La política italiana pierde a una figura que marcó varias décadas. Ha muerto en Varese Umberto Bossi, tenía 84 años. Fue el fundador de la Lega Lombarda, que luego se convirtió en la Lega Nord, y para muchos quedó siempre como el Senatùr.

Trayectoria y estilo

Bossi llegó al Senado en 1987 y desde entonces impulsó la defensa de la idea de Padania frente a lo que llamó "Roma ladrona". Su estilo fue directo, a veces grosero, y acuñó expresiones que la gente recuerda con facilidad. Se le asoció con posiciones firmes sobre inmigración y con un discurso regionalista que cambió el mapa electoral del norte italiano.

Del nacionalismo regional al gobierno

  • Fundó y lideró la Lega Lombarda, que dio paso a la Lega Nord.
  • En 2001-2004 fue ministro responsable de reformas institucionales y devoluciones, y entre 2008 y 2011 ocupó el cargo vinculado al federalismo.
  • Su objetivo público en varias etapas fue la secesión del norte, aunque en la práctica impulsó demandas por mayor autonomía y federalismo.

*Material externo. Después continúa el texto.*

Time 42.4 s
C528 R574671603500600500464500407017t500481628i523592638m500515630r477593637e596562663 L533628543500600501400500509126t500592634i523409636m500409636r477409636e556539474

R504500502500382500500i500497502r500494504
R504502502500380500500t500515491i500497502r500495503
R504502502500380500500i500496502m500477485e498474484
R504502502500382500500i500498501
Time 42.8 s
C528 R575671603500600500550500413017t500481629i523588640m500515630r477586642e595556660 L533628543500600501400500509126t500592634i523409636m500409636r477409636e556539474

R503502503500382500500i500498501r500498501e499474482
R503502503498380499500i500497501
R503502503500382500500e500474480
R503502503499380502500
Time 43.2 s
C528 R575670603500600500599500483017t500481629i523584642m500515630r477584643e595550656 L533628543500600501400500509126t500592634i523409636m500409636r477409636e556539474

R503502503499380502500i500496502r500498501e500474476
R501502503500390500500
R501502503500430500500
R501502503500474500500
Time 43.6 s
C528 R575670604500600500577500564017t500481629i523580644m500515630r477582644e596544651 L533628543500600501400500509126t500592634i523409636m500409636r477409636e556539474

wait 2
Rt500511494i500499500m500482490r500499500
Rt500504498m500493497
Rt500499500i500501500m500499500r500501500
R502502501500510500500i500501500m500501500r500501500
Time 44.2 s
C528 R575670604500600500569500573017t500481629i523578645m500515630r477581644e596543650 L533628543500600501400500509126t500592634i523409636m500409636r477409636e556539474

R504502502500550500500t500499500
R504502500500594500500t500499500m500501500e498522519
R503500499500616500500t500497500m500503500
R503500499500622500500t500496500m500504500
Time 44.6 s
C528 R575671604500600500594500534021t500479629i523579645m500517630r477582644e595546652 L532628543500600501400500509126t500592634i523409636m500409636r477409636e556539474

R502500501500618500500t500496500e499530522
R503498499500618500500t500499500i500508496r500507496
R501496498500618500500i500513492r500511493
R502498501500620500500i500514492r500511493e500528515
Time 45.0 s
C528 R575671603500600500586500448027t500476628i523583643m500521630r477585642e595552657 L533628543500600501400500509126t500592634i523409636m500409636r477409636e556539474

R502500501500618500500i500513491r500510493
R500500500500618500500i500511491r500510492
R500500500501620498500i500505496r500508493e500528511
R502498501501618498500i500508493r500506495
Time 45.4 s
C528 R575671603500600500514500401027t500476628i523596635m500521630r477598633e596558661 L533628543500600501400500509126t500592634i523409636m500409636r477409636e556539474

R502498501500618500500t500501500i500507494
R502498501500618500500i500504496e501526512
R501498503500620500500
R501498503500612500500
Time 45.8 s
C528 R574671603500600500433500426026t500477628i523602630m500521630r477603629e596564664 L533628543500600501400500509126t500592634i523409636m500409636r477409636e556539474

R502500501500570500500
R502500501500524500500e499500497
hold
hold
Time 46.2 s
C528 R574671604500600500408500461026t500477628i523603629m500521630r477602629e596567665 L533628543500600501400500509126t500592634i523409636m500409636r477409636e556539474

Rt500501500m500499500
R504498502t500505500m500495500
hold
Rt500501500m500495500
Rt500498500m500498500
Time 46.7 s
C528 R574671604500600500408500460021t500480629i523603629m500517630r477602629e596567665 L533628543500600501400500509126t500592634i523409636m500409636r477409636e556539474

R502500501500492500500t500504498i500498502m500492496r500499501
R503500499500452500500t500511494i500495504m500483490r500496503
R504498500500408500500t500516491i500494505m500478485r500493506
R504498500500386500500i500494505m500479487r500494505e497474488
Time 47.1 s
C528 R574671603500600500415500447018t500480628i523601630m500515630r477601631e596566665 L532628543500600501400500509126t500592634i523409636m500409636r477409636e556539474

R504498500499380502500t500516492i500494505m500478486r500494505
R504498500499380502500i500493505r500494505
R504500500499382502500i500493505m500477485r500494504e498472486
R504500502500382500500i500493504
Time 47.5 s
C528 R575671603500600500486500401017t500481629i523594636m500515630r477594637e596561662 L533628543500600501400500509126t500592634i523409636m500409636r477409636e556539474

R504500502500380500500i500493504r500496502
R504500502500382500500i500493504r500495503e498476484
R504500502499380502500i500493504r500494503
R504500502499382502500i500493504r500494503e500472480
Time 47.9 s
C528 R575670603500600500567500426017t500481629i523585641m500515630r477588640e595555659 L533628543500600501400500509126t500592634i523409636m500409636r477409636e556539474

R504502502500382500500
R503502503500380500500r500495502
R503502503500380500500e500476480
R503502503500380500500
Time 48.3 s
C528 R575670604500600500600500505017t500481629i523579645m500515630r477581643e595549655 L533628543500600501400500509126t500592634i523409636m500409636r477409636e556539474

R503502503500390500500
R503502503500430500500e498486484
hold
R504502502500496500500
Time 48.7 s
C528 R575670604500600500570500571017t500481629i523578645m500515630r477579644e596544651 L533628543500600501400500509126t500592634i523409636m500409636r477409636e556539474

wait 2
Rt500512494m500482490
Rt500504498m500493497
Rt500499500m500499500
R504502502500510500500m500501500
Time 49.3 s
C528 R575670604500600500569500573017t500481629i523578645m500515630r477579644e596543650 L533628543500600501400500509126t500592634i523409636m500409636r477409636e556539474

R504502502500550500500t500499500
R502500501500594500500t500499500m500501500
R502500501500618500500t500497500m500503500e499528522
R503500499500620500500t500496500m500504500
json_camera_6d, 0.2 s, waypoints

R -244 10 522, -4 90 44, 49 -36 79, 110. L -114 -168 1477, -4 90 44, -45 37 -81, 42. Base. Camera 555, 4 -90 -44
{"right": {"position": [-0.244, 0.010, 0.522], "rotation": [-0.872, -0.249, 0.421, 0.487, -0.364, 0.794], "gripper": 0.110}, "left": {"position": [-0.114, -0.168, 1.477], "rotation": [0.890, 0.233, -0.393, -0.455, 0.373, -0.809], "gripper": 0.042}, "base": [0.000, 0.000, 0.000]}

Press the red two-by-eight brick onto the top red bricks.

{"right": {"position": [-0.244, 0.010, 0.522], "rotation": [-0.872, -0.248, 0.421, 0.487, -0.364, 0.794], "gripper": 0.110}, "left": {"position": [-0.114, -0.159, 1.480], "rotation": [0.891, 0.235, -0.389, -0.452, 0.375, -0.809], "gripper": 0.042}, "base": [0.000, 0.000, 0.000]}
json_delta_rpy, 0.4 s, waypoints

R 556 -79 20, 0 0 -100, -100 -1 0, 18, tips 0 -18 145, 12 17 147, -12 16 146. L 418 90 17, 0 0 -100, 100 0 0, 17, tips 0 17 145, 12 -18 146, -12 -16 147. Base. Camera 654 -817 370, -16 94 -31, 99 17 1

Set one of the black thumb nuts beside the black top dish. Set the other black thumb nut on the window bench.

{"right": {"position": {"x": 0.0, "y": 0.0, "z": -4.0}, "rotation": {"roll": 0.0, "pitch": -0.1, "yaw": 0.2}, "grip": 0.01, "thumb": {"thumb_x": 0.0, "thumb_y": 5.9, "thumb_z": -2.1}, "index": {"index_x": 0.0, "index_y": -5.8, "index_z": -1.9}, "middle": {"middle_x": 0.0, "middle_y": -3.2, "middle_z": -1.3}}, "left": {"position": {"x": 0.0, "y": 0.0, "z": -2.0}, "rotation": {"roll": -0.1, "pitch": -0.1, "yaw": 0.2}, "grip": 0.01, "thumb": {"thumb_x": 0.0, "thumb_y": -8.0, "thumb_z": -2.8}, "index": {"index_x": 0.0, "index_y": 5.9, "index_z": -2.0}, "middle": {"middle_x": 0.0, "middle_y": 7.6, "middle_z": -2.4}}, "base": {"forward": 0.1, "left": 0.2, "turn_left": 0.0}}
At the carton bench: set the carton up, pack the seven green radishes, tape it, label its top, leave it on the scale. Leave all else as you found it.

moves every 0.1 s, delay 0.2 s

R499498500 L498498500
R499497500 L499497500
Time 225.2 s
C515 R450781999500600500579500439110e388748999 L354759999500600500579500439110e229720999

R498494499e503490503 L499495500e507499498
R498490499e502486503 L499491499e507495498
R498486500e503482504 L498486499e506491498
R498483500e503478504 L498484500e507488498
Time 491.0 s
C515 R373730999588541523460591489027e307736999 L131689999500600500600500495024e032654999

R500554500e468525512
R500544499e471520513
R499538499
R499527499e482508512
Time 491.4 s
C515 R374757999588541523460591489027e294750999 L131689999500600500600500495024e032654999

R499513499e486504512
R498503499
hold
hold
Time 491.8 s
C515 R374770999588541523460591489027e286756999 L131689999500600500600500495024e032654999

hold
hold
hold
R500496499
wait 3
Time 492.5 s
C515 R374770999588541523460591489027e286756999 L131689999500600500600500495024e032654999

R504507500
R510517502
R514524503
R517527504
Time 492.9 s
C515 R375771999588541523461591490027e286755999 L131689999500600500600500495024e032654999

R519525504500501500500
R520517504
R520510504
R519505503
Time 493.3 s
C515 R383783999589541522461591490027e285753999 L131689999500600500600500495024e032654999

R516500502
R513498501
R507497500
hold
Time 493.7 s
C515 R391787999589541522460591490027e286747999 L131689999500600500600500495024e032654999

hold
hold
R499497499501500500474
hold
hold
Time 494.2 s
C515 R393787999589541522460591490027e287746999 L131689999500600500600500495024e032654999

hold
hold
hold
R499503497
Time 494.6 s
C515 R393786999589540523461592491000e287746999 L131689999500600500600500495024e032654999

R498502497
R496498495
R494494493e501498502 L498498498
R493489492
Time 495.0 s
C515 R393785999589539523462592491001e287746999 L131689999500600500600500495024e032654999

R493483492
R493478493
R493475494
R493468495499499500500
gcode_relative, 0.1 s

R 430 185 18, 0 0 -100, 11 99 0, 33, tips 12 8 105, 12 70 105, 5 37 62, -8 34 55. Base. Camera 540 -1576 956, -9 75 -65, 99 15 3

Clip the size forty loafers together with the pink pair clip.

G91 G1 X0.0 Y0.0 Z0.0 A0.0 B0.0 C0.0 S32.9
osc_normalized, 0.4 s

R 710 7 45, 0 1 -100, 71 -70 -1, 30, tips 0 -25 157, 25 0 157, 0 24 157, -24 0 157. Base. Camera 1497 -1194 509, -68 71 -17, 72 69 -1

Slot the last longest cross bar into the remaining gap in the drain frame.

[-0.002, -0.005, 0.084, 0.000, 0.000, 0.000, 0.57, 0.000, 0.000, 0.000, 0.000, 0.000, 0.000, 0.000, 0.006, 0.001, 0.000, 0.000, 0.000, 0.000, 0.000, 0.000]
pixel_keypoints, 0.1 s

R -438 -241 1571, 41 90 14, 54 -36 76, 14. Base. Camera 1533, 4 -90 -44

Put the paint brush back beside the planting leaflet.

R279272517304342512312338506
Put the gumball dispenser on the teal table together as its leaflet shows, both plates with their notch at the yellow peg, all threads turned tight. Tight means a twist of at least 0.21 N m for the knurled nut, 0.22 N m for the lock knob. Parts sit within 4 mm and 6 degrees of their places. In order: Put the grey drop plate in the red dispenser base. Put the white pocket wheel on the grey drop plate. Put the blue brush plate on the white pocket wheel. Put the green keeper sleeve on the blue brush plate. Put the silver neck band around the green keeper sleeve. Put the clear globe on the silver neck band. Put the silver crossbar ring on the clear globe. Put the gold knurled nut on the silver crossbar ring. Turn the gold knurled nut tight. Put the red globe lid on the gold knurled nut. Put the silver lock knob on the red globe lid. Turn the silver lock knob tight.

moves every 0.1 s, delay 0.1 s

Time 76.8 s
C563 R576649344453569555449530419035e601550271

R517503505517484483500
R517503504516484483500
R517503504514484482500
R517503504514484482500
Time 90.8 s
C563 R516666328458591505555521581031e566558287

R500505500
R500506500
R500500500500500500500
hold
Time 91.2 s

Controversias y episodios polémicos

  • En su primer congreso en 1989 lanzó ataques contra inmigrantes, homosexuales y personas del sur de Italia. Años después recibió condena por injurias al presidente de la República, cuyo castigo fue luego indultado en 2019.
  • Se le vinculó a casos de financiación irregular; admitió en su momento un aporte ilegal de 200 millones de liras procedente de Montedison.
  • Durante la era de Tangentopoli la Lega creció quitando votos a partidos tradicionales y se volvió actor clave en varias negociaciones nacionales.

Su imagen pública incluía el cigarro casi permanente, la camiseta blanca y un lenguaje provocador. Decía inspirarse en figuras como don Luigi Sturzo y Konrad Adenauer, pero su manera de actuar fue más bien tosca y directa.

Salud y retirada parcial

Bossi sufrió problemas de salud que marcaron su carrera: una isquemia en 1991, un malestar en 1996 y un ictus en 2004 que le obligaron a dar un paso al lado en la actividad habitual. Tras dejar el ministerio optó por un escaño en el Parlamento Europeo, y años después volvió a la escena nacional con Breves apariciones y roles institucionales.

El ocaso político

En 2012 renunció al cargo de secretario en medio de crisis internas que llevaron a cambios en la simbología del partido, donde su nombre dejó de figurar junto al símbolo del Alberto da Giussano. Permaneció como presidente federal, pero la llegada de Matteo Salvini y la reorientación del partido lo dejaron en un segundo plano. Surgieron movimientos nostálgicos como el Comitato del Nord, y su relación con los sucesores fue a menudo tensa. En las últimas elecciones su candidatura estuvo en duda hasta que un recuento le permitió mantener el escaño tras 35 años en la política activa.

Reacciones oficiales y del mundo político

  • Sergio Mattarella: expresó su sincero condolencia. Recordó a Bossi como protagonista de una larga temporada política y manifestó cercanía a sus familiares.
  • Matteo Salvini: publicó un mensaje emotivo en la red social X, canceló sus compromisos previstos y anunció que volverá a Milán en el primer vuelo disponible.
  • Luca Zaia: destacó el papel de Bossi en la difusión del debate sobre federalismo y la "cuestión septentrional", y valoró su capacidad política y realismo.
  • Elly Schlein remitió sus condolencias en nombre de su formación política.
  • Pierluigi Bersani lo describió como un adversario digno y, al final, una persona a la que llegó a estimar.
  • Antonio Tajani y Pier Ferdinando Casini también se sumaron a las palabras de respeto, recordando su papel en los cambios políticos de Italia.

Las reacciones reflejan la polarización que acompañó toda su vida pública: admiración por parte de sus seguidores y reconocimiento institucional, junto a críticas por episodios y declaraciones polémicas.

La nota original del fallecimiento fue difundida por agencias informativas italianas.